AN/FPS-118 Over-The-Horizon-Backscatter (OTH-B) Radar

The U.S. Air Force's over-the-horizon-backscatter (OTH-B) air defense radar system is by several criteria the largest radar system in the world. Six one-million-watt OTH radars see far beyond the range of conventional microwave radars by bouncing their 5-28-MHz waves off the ionosphere, an ionized layer about 200 km above the earth. It was developed over 25 years at a cost of $1.5 billion to warn against Soviet bomber attacks when the planes were still thousands of miles from US air space.

In 1970, Air Force Rome Air Development Center [RADC] engineers developed and constructed components for a frequency modulation/continuous wave (FM/CW) radar capable of detecting and tracking objects at over-the-horizon ranges. The radar installation and evaluation was accomplished on 15 September, while flight tests of a Beverage array antenna were completed on 30 September. On 30 October 1970 the radar and the Beverage array were integrated and operated as a single system for the first time.

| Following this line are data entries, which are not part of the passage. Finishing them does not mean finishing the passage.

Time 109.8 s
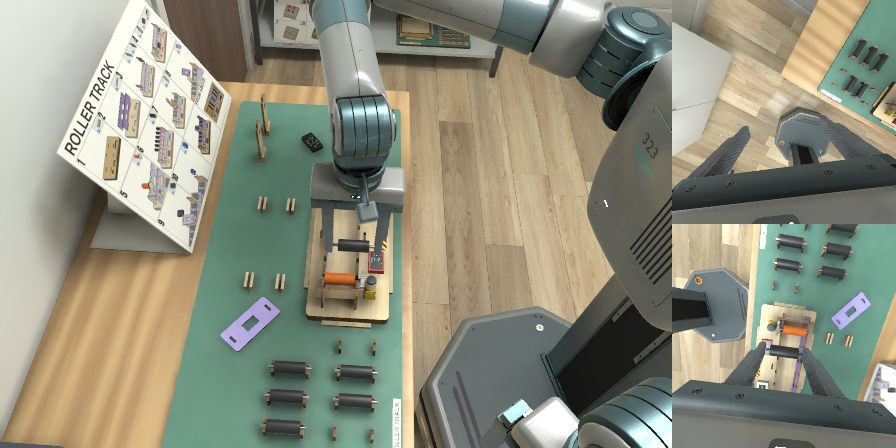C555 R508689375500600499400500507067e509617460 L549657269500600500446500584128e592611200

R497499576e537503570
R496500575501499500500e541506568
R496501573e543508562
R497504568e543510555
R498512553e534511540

The prototype was built in Maine, with the transmitter at Moscow Air Force Station [4508'14"N 6948'07W] and the receiver at Columbia Air Force Station [4447'42"N 6748'41"W]. Experimental transmissions from the Maine site covered an arc from 16.5 to 76.5 and from 900 to 3,300 km in range. Initial testing was conducted from June 1980 to June 1981. GE Aerospace (now Lockheed Martin Ocean, Radar and Sensor Systems) in received a contract in mid-1982 for full-scale development of the program.

The West Coast Sector included an operations center at Mountain Home Air Force Base, Idaho, the transmitter at Christmas Valley, Oregon [4316'00"N 12021'40"W], and the receiver at Tule Lake, near Alturas, California. GE Aerospace was initially awarded a contract valued at $145 million for the first two sectors of the West Coast system, with an additional contract for the third sector for $56 million awarded in November 1987. The total value of the West Coast system contract was expected to be approximately $313 million. The system was turned over to the USAF at the end of 1990 for operational tests and evaluation.

The Department of Defense initially planned a central sector radar facing south, and an Alaska System facing north, to complement OTH-B radars on the east and west coast to detect enemy bombers and cruise missiles. With the end of the Cold War the military requirement for the central-sector radar had largely disappeared, and it was being pursued almost exclusively for the drug interdiction mission. The Congress found this system to be redundant and unnecessary for this effort.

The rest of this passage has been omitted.